Le 18 avril 2009, Évariste Boshab succède à Vital Kamerhe à la présidence de l'Assemblée nationale. Le 14 décembre 2010, Vital Kamerhe démissionne du PPRD et de l'Assemblée nationale et présente au public son nouveau parti : l’Union pour la nation congolaise(UNC). Deux jours plus tard, il retourne vers sa base électorale au Kivu. Pour l'occasion, Vital Kamerhe déclare : « Je suis venu dire à la population de Goma que j’ai menti en 2006 ». En dehors de son fief, une bonne partie de l'opinion publique et de l'opposition politique congolaise en général continuent de le percevoir comme un « faire-valoir » pour le président Kabila, en attendant son tour en 2016. Visiblement réfractaire à l'ouverture de l'espace économique du Congo à la Chine, Kamerhe préconise une nouvelle formule du commerce triangulaire sur l'Atlantique.

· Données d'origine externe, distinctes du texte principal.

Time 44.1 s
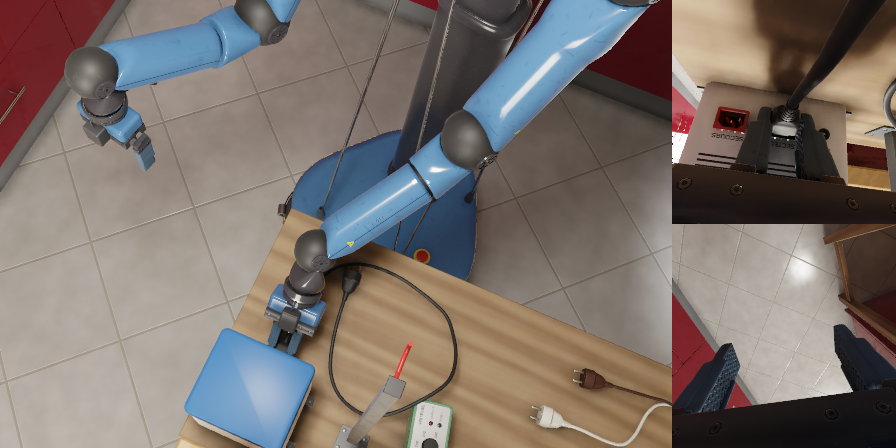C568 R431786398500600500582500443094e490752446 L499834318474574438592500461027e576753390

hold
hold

Le 5 avril 2011, Vital Kamerhe publie ses réflexions aux éditions Larcier. Dans un message destiné à l'Occident, l'économiste plaide que la RDC à un rôle stratégique à jouer. À l'issue du congrès de son parti tenu à Kinshasa, il est investi comme candidat à l'élection la présidentielle de 28 novembre 2011. En outre 447 candidats de l'UNC briguent les 500 sièges au parlement pour les élections législatives. Le nouveau mode de scrutin pour la présidentielle ne comportant cependant qu'un seul tour, Vital Kamerhe prône l'union de l'opposition contre Joseph Kabila, sans pour autant annoncer son désistement. Le président de l'UDPS, Étienne Tshisekedi, refuse aussi de céder sa place.

La campagne électorale de 2011 est entièrement dominée par le duo Joseph Kabila, le président sortant d'un côté, et Étienne Tshisekedi de l'autre côté, occultant les autres candidats. Malgré cela, ni le mobutiste Léon Kengo, président du Sénat, ni Vital Kamerhe n'ont souhaité se ranger sous la bannière de Tshisekedi.